NVIDIA suffered the largest share loss of any company in history on Monday amid market turbulence generated by the DeepSeek R1 AI model release – with traders fearing cheap-to-train, cheap-to-run LLMs could pose an existential threat to colossal CapEx investments in the west.
Even as markets were digesting how the model’s release impacts the Weltanschauung of GPU buyers, DeepSeek’s team quietly released yet another landmark model – Janus-Pro, a multimodal (i.e. it can generate images) model that apparently beats OpenAI's DALL-E 3 and Stable Diffusion across the industry GenEval and DPG-Bench benchmarks.
The seven billion parameter model is an upgrade on its earlier, deeply flawed one billion parameter Janus model that it admitted had been trained with “real-world data that lacks quality and contains significant noise.” It said in a January 27 paper that it incorporated “approximately 72 million samples of synthetic aesthetic data, bringing the ratio of real to synthetic data to 1:1 during the unified pretraining stage” of Janus-Pro.
(That’s just the latest indication that approached carefully, synthetic data can be powerful at improving model performance; something noted by Microsoft as well after it released its Phi-4 model in December 2024. Unusually, synthetic data constituted the bulk of the pre- training data for Phi-4, Microsoft earlier explained in an arXiv paper on its initial release.
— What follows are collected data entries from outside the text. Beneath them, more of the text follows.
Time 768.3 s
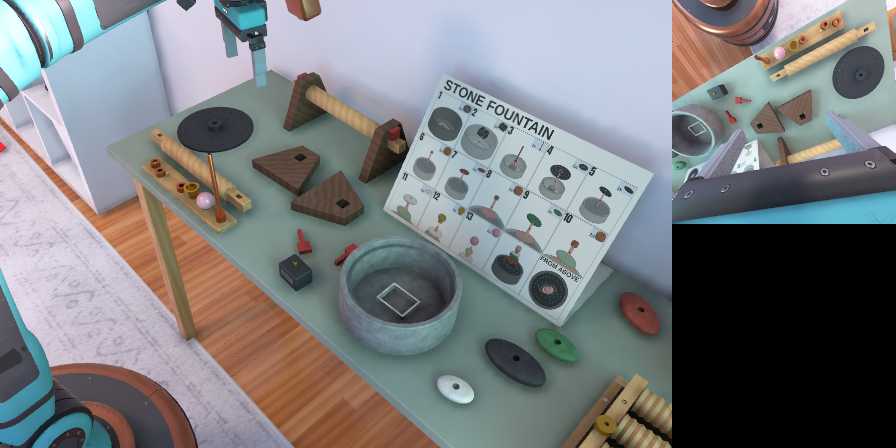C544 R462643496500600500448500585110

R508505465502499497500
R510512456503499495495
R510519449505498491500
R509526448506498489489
This was “generated using a diverse array of techniques, including multi-agent prompting, self-revision workflows, and instruction reversal.”)
AI fireworks are going off: How do you know which rocket to ride?
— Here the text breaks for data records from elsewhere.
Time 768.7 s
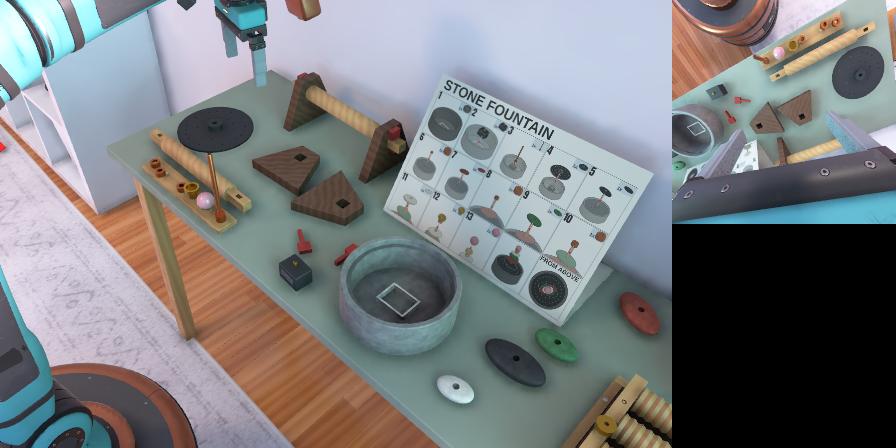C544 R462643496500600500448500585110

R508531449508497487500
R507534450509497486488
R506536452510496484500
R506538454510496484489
NVIDIA also finally commented, describing DeepSeek’s R1 model as an “excellent AI advancement” that complies with US technology export controls, according to an emailed statement that added “DeepSeek’s work illustrates how new models can be created… leveraging widely available models and compute that is fully export control compliant.”
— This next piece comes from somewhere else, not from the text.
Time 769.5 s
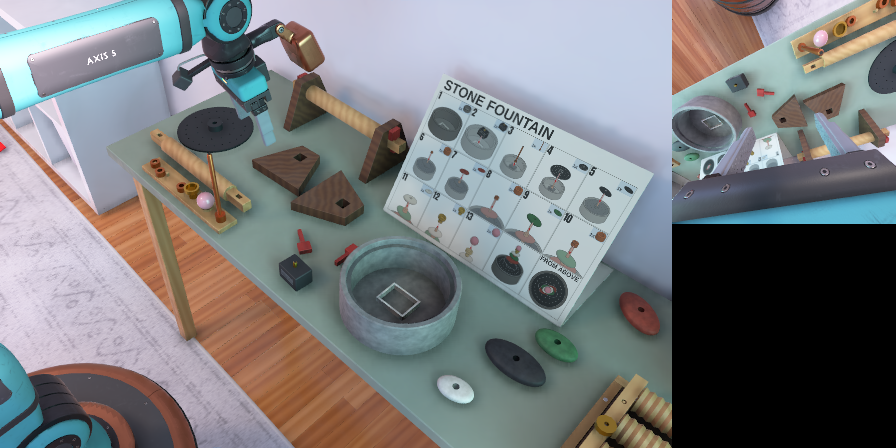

Former Intel CEO Pat Gelsinger added: “Open wins. It has been disappointing to watch the foundational model research become more and more closed over the last few years. In this, I’m more aligned with Elon than Sam – we… need AI research to increase its openness.
“We need to know what the training datasets are, study the algorithms and introspect on correctness, ethics and implications. Having seen the power of Linux, Gcc, USB, Wifi and numerous other examples has made this clear to all students of computing history,” he wrote, adding on his social media pages that “DeepSeek is an incredible piece of engineering that will usher in greater adoption of AI. It will help reset the industry in its view of Open innovation. It took a highly constrained team from China to remind us all of these fundamental lessons of computing history.”
It seems highly plausible at this point that a US counterpart, perhaps Meta, may be pushed to fully open-source under a comparable MIT licence its equivalent latest models. Mark Zuckerberg said on October 30, 2024 that Meta was throwing a huge amount of firepower at Llama 4, but he still believed open-source was the best approach: “We're training the Llama 4 models on a cluster that is bigger than 100k H100s or bigger than anything that I've seen reported for what others are doing," he said on an earnings call.
"I expect that the smaller Llama 4 models will be ready first, and they’ll be ready, we expect sometime early next year, and I think that they're going to be a big deal on several fronts – new modalities, capabilities, stronger reasoning, and much faster. It seems pretty clear to me that open source will be the most cost-effective, customizable, trustworthy, performant, and easiest-to-use option that is available to developers, and I'm proud that Llama is leading the way on this…” Is it now? Watch this space.